Suara.com - Rentetan aksi massa damai anti-rasisme justru berakhir menjadi amuk di sejumlah daerah tanah Papua pada dua bulan September 2019.
Aksi protes itu sendiri dipicu pengepungan serta persekusi rasis terhadap mahasiswa Papua di Surabaya, Jawa Timur, tanggal 16-17 Agustus.
Sebagai respons, ribuan rakyat Papua turun ke jalan menyuarakan protes. Namun, dalam sejumlah kasus, demonstrasi itu berujung rusuh.
Misalnya, demonstrasi dama anti-rasisme yang digelar di Kota Jayapura, 29 Agustus. Hal yang sama juga terjadi di Wamena, ibu kota Kabupaten Jajawijaya, tanggal 23 September.
Baca Juga: Kisah Relawan Wamena, Banyak Orang Sembunyi di Kandang saat Rusuh
Direktur Aliansi Demokrasi Papua atau ALDP Latifah Anum Siregar mengatakan, ada sejumlah kejanggalan yang belum terungkap soal aksi damai tersebut bisa berbelok menjadi amuk massa.

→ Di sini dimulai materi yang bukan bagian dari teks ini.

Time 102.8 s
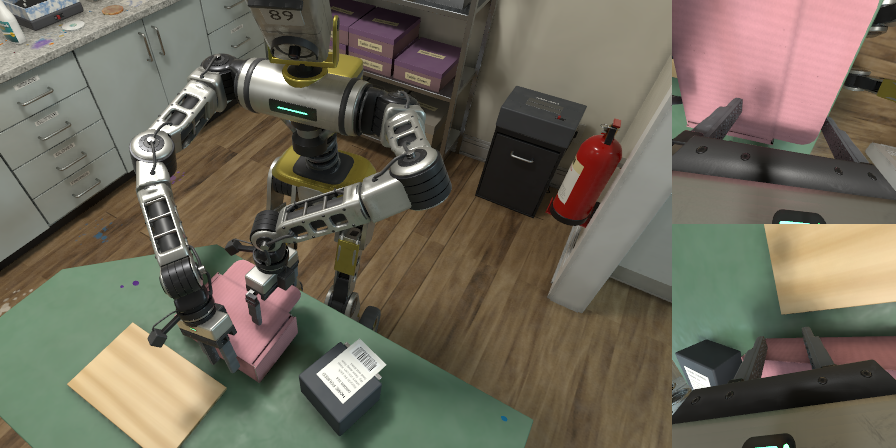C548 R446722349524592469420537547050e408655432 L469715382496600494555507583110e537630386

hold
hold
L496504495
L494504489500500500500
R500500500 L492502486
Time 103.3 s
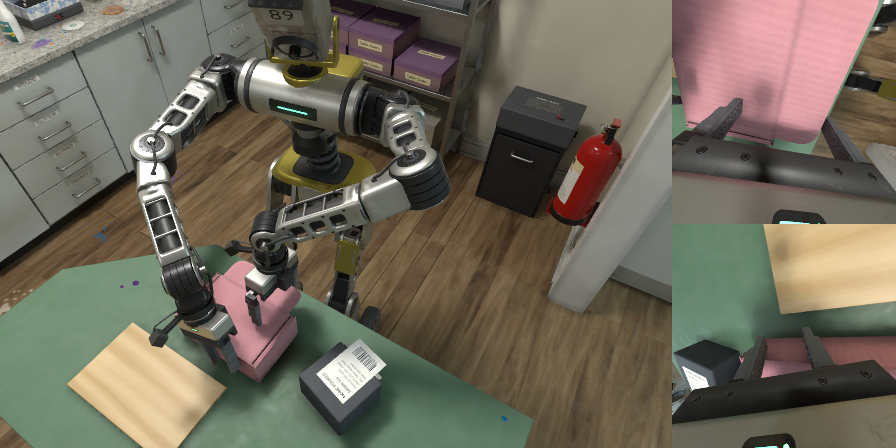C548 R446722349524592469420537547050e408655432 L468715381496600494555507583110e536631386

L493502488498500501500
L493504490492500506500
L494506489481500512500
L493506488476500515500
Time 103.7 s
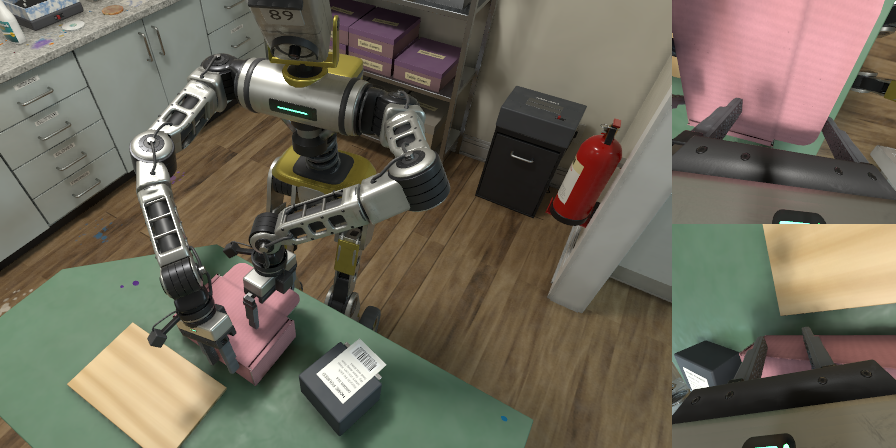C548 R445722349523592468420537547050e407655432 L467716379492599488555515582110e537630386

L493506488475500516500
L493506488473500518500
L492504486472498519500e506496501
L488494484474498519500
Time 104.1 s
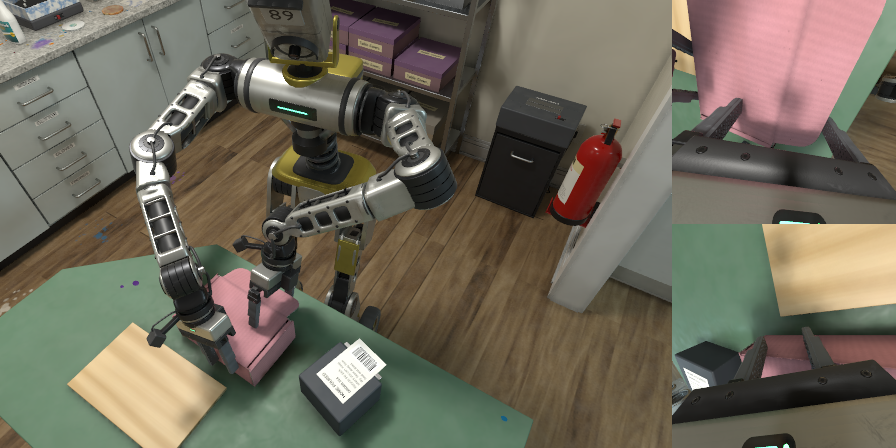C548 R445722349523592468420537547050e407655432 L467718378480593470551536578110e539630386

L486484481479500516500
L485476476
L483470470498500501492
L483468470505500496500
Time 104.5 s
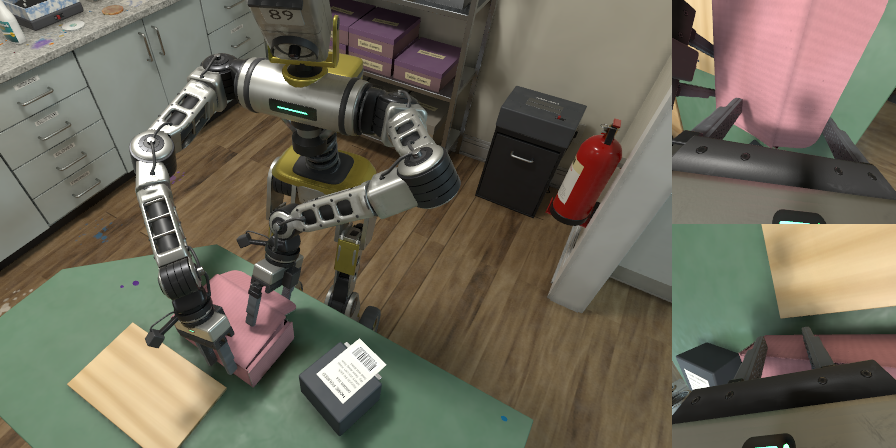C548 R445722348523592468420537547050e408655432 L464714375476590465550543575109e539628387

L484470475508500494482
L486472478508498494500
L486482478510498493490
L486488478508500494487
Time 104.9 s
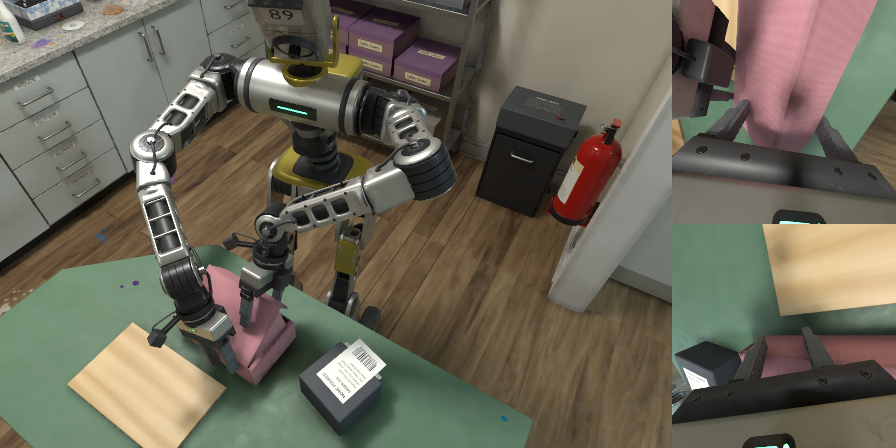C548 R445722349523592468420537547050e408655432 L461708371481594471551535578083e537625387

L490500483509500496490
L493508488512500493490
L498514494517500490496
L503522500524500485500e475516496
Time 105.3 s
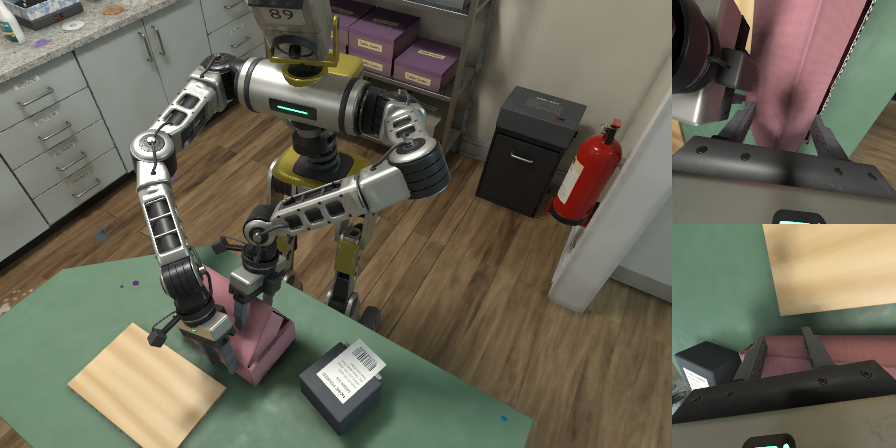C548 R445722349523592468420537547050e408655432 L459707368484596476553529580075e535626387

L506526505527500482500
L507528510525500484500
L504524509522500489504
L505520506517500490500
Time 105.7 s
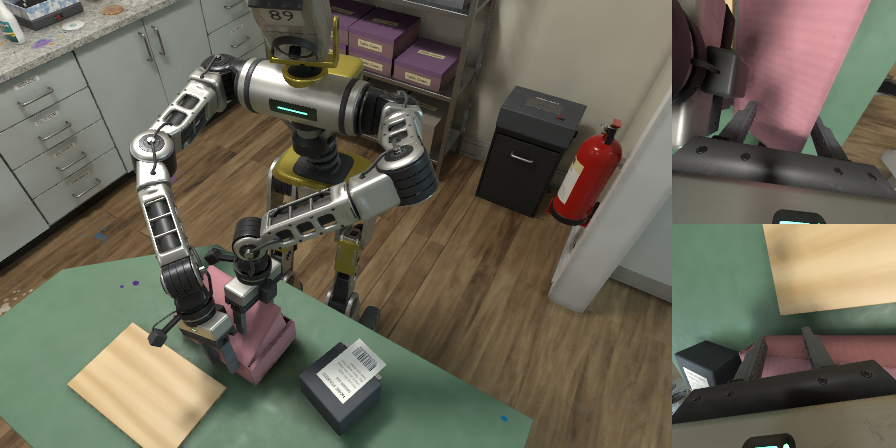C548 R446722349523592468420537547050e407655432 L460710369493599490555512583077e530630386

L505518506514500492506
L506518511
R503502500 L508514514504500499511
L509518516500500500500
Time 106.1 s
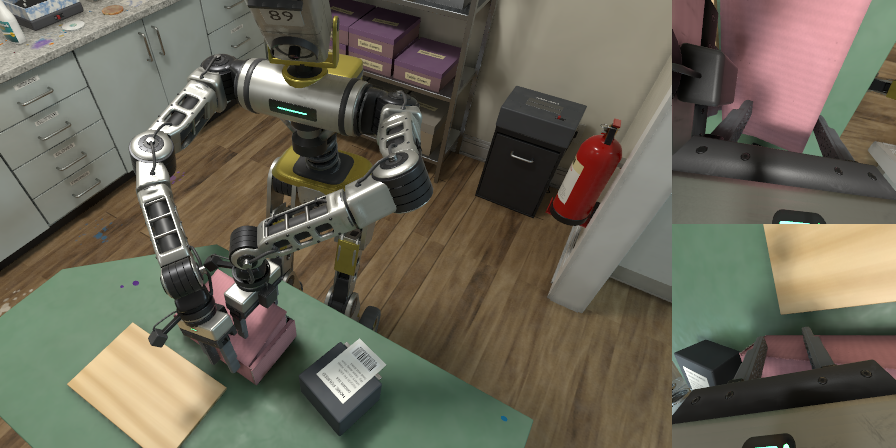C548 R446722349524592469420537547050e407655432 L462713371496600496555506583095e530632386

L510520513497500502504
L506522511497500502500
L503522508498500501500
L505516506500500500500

Hal itu disampaikan Anum Siregar dalam diskusi bersama para aktivis hak asasi manusia, aktivis mahasiswa, perwakilan gereja, dan tokoh adat dengan petinggi Komisi Nasional HAM RI.
Dalam dikusi itu, terdapat Ketua Komisi Komnas HAM Ahmad Taufan Damanik serta anggotanya, Beka Ulung Hapsara. Diskusi itu digelar di kantor Komnas HAM Perwakilan Papua di Jayapura, Senin (14/10) petang.
“Kami dampingi [mereka yang ditangkap] ke polisi. Polisi mengungkap hal-hal yang saya pikir jauh lebih tepat kalau Komnas HAM mengungkap itu,” kata Anum Siregar seperti diberitakan Jubi.co.id, Rabu (16/10/2019).
Sejumlah hal yang harus diungkap itu adalah para aktor intelektual di balik sejumlah insiden tersebut.
Baca Juga: Komnas HAM Papua Minta Pengungsi Wamena dan Media Tak Sebar Hoaks
Anum Siregar juga membandingkan, mengapa aksi anti-rasisme di Jayapura pada 19 Agustus 2019 berlangsung damai.